Sinyal “habis gelap terbitlah terang” bagi UMKM Indonesia

Jakarta – Sebelum 2026, UMKM Indonesia menunjukkan tanda-tanda optimisme yang mengalir, bukan hanya sebagai reaksi sementara, tetapi juga sebagai hasil adaptasi yang berlangsung intensif dalam beberapa tahun terakhir. Kini, 86 persen pelaku usaha kecil menyatakan yakinan untuk berkembang, angka yang menandai perubahan pola pikir mereka setelah melewati tekanan ekonomi global dan lokal.
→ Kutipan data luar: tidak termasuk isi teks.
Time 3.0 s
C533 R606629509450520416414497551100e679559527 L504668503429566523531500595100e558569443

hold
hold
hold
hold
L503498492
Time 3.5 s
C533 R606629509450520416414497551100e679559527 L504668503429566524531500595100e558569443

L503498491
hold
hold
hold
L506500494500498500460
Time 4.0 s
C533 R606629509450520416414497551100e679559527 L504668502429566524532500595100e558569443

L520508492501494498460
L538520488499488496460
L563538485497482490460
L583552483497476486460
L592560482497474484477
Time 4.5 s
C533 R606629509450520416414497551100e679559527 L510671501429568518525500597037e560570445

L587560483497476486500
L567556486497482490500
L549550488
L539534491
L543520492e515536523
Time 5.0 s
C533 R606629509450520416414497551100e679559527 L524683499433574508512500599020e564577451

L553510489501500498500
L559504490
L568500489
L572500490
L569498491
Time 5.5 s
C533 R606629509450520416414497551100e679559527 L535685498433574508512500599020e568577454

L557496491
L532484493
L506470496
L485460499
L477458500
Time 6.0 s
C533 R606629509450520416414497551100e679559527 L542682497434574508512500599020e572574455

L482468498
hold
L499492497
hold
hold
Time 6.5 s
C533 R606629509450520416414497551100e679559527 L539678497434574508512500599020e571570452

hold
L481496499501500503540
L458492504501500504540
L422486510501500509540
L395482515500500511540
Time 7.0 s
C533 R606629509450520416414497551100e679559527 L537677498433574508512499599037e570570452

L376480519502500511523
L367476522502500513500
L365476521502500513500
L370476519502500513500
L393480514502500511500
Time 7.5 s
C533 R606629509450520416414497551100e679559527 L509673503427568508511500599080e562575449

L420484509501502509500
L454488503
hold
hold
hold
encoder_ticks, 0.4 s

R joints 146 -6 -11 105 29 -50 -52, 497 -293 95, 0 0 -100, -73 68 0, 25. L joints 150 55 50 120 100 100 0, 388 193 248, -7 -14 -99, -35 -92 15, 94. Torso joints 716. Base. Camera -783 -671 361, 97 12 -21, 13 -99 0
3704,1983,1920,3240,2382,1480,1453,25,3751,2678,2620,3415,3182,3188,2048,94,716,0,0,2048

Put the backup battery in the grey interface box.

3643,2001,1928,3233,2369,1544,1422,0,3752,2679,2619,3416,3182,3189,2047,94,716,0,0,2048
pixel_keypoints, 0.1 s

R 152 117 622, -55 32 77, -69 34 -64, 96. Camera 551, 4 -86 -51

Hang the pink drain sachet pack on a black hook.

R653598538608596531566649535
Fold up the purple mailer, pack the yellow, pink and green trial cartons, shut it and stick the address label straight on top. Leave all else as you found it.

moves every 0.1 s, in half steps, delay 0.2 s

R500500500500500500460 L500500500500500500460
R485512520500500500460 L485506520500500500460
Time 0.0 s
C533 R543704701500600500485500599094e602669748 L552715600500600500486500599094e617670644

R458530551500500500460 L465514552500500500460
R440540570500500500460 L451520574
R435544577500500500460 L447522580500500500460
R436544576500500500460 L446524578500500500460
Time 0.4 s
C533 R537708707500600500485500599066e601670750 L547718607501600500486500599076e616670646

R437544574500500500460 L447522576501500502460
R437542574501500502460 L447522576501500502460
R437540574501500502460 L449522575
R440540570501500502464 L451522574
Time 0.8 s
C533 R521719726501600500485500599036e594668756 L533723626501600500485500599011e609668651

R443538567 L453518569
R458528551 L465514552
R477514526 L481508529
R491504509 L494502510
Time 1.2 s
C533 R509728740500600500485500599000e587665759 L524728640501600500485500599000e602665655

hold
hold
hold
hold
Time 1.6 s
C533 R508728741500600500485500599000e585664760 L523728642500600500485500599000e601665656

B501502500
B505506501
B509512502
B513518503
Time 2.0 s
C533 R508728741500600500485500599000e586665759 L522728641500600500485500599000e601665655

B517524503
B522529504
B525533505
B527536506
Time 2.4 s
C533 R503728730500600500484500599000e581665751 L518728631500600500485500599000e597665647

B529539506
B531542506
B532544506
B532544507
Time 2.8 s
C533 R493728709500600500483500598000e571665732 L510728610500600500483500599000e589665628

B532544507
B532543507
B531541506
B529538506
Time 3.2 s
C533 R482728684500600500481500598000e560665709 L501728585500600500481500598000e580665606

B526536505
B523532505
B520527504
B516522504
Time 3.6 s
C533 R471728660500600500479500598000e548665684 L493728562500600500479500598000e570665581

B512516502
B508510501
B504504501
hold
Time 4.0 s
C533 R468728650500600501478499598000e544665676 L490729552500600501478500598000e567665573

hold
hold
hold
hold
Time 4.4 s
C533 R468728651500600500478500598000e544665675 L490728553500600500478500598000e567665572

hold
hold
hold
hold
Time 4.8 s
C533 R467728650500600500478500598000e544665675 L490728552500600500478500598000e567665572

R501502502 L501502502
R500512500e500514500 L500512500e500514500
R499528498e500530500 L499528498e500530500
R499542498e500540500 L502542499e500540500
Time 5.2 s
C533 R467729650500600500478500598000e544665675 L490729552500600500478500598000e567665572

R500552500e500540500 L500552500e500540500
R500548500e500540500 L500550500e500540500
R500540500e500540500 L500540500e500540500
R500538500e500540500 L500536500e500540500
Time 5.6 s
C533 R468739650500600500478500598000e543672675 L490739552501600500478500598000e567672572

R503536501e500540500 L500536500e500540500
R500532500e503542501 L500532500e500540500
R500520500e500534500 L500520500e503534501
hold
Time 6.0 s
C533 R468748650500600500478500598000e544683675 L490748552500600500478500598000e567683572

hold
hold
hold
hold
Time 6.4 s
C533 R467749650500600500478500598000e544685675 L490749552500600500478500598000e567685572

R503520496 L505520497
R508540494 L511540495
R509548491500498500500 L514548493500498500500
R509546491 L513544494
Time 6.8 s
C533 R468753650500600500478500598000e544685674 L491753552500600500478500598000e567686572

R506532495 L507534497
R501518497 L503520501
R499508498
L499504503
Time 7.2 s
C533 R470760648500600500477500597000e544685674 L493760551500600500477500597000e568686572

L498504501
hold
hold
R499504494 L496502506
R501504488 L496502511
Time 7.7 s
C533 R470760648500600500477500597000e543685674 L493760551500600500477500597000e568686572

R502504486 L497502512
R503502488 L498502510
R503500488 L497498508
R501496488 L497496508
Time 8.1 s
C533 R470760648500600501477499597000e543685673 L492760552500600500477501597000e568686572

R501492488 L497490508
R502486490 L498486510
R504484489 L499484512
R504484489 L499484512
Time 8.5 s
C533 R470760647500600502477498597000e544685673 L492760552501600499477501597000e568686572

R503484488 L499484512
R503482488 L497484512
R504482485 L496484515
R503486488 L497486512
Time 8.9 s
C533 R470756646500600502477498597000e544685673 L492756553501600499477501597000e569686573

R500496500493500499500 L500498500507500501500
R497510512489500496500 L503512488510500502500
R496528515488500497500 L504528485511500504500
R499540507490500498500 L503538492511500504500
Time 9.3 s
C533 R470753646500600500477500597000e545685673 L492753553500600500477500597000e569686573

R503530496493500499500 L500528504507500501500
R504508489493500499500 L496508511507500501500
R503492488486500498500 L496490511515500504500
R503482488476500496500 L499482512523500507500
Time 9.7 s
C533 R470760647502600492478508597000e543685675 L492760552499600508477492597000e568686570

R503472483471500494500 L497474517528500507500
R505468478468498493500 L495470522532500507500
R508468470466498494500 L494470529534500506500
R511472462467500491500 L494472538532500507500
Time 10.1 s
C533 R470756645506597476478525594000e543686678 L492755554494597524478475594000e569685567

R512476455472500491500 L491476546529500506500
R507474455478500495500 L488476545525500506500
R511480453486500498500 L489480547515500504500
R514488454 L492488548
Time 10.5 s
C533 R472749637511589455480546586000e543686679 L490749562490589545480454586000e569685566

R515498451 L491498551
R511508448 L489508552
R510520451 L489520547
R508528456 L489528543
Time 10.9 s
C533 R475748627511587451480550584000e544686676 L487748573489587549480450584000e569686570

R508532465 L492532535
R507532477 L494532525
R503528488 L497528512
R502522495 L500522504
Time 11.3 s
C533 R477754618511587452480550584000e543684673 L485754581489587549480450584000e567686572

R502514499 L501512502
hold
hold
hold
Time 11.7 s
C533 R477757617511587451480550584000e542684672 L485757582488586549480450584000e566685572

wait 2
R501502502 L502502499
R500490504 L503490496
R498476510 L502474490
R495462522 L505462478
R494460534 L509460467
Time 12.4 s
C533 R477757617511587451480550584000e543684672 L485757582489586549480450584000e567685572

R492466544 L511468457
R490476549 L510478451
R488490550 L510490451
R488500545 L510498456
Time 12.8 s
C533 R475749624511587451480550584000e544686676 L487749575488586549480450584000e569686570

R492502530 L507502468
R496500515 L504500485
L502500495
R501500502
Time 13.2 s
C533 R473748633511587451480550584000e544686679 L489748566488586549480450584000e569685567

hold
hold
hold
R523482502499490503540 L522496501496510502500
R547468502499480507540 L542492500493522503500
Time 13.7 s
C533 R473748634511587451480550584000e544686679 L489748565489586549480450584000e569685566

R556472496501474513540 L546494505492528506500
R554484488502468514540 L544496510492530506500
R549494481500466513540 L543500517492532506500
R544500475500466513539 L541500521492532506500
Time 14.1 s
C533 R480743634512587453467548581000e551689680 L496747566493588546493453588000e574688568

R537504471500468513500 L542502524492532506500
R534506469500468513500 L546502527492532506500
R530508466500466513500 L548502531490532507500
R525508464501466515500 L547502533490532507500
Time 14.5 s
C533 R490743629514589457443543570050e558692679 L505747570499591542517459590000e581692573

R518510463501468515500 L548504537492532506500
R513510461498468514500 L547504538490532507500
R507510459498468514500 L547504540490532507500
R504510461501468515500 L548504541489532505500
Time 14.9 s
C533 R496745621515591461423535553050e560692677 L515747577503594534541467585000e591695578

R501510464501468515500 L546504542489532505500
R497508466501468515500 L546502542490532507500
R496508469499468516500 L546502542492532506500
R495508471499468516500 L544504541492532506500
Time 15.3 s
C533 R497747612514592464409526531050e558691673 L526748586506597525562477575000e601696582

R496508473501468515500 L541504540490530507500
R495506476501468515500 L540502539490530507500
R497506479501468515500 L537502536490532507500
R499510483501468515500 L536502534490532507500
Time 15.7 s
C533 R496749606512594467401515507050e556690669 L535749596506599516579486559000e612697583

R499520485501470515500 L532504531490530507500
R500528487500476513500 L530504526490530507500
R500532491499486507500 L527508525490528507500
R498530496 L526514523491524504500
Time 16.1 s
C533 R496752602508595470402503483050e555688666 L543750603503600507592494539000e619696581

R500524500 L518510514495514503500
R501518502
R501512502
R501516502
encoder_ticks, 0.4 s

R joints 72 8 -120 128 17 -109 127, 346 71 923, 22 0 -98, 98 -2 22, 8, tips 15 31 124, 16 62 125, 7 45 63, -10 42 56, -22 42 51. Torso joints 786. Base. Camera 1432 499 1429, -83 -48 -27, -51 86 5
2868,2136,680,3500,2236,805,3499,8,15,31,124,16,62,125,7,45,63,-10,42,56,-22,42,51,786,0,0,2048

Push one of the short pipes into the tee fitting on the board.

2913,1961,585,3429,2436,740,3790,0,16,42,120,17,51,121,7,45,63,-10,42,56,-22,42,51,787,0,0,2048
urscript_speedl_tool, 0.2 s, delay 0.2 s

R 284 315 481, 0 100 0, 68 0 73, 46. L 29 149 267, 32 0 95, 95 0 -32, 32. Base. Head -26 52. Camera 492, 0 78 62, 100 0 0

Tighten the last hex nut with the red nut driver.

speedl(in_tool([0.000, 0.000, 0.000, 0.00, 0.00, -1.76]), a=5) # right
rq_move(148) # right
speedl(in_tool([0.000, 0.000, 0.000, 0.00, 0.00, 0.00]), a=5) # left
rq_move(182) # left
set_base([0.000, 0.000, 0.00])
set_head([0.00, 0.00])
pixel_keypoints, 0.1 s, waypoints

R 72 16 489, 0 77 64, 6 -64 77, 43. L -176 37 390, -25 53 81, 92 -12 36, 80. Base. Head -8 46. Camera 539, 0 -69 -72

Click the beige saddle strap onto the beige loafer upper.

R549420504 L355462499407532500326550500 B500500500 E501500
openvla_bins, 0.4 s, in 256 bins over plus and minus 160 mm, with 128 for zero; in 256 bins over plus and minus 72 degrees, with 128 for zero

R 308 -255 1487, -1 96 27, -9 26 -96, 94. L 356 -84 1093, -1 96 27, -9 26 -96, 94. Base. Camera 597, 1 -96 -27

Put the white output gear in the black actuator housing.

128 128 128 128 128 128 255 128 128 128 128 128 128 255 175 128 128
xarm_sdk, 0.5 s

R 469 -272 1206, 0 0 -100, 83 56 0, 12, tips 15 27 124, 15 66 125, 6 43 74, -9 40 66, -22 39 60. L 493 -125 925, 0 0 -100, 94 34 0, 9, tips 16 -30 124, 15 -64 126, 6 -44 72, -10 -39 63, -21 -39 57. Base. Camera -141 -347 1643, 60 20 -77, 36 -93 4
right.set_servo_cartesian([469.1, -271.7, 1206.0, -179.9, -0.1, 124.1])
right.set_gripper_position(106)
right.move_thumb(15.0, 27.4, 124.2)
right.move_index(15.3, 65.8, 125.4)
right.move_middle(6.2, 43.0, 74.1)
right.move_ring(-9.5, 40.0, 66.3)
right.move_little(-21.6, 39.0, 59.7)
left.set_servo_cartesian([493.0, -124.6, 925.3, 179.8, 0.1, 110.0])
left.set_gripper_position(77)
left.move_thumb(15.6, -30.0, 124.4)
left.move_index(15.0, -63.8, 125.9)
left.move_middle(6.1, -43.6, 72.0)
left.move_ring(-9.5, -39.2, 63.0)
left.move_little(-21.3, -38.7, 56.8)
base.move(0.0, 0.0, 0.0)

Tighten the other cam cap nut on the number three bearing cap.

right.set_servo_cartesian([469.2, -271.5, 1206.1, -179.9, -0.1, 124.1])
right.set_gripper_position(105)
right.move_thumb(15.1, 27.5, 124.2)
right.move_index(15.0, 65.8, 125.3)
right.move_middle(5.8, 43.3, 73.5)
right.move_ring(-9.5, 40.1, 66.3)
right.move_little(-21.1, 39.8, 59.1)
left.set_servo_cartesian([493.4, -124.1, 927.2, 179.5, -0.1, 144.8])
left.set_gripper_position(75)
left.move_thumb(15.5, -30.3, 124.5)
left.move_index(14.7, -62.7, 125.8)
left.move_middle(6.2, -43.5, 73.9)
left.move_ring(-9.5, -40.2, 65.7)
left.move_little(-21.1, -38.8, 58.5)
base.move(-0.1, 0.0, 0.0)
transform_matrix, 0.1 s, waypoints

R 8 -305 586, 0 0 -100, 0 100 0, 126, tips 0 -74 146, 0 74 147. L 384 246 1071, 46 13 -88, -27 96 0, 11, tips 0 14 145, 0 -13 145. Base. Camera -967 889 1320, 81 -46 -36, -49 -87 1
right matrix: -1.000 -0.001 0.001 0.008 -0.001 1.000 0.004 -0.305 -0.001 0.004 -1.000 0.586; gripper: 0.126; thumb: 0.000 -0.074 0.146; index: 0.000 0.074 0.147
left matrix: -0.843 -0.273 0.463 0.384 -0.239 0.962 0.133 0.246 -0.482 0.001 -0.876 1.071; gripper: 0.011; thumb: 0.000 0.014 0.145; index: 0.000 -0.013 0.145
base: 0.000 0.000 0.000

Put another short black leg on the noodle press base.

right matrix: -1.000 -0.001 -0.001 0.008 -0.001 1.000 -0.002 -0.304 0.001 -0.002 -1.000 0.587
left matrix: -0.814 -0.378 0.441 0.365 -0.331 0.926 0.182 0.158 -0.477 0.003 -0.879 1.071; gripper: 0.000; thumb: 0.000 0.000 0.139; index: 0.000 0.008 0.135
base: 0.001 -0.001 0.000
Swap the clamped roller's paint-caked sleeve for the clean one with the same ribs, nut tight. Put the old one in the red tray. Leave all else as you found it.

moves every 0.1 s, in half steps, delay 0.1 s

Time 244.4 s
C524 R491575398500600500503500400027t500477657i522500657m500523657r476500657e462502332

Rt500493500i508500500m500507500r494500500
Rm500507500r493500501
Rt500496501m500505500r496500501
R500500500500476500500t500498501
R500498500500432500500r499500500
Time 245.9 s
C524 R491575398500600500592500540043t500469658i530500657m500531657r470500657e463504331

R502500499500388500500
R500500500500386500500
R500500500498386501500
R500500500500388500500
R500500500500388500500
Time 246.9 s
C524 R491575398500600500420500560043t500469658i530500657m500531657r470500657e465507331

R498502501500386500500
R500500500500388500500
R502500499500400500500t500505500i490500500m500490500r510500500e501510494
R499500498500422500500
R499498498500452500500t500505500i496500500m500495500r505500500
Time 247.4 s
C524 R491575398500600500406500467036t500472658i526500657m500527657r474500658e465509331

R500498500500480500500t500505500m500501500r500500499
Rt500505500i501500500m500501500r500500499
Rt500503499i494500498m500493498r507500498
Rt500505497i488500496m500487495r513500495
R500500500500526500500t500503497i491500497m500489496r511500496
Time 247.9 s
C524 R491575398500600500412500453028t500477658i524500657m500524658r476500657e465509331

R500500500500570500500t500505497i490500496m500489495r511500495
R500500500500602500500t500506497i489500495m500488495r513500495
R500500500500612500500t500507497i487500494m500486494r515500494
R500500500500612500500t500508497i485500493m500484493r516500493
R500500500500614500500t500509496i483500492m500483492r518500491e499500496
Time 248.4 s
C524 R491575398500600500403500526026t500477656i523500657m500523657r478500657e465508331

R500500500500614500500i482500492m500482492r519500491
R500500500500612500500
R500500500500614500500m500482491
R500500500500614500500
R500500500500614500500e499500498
Hasil Survei Menyoroti Kebutuhan Digital

Temuan terbaru dari Survei Usaha Kecil Asia-Pasifik CPA Australia ke-17 memberikan gambaran mendetail tentang kondisi UMKM di negeri ini. Survei yang melibatkan 4.166 usaha kecil di 11 pasar menunjukkan bahwa optimisme di Indonesia lebih tinggi daripada rata-rata Asia-Pasifik. 71 persen pelaku usaha kecil percaya pertumbuhan ekonomi nasional akan lebih baik dibandingkan kawasan sekitarnya, meskipun dunia masih terdampak ketidakpastian global.

Priya Terumalay, Regional Head Asia Tenggara CPA Australia, menegaskan bahwa hasil investasi teknologi yang cepat dan signifikan menjadi faktor utama meningkatkan adopsi digital.

Investasi teknologi menjadi fondasi utama kepercayaan ini. Tahun 2025, 72 persen usaha kecil merasakan dampak positif dari teknologi pada profitabilitas mereka, melebihi rata-rata survei yang hanya 56 persen. Namun, ada sisi lain yang perlu diperhatikan. Fokus penggunaan teknologi masih terbatas pada aspek langsung yang berinteraksi dengan pelanggan, seperti aplikasi seluler dan sistem pembayaran digital.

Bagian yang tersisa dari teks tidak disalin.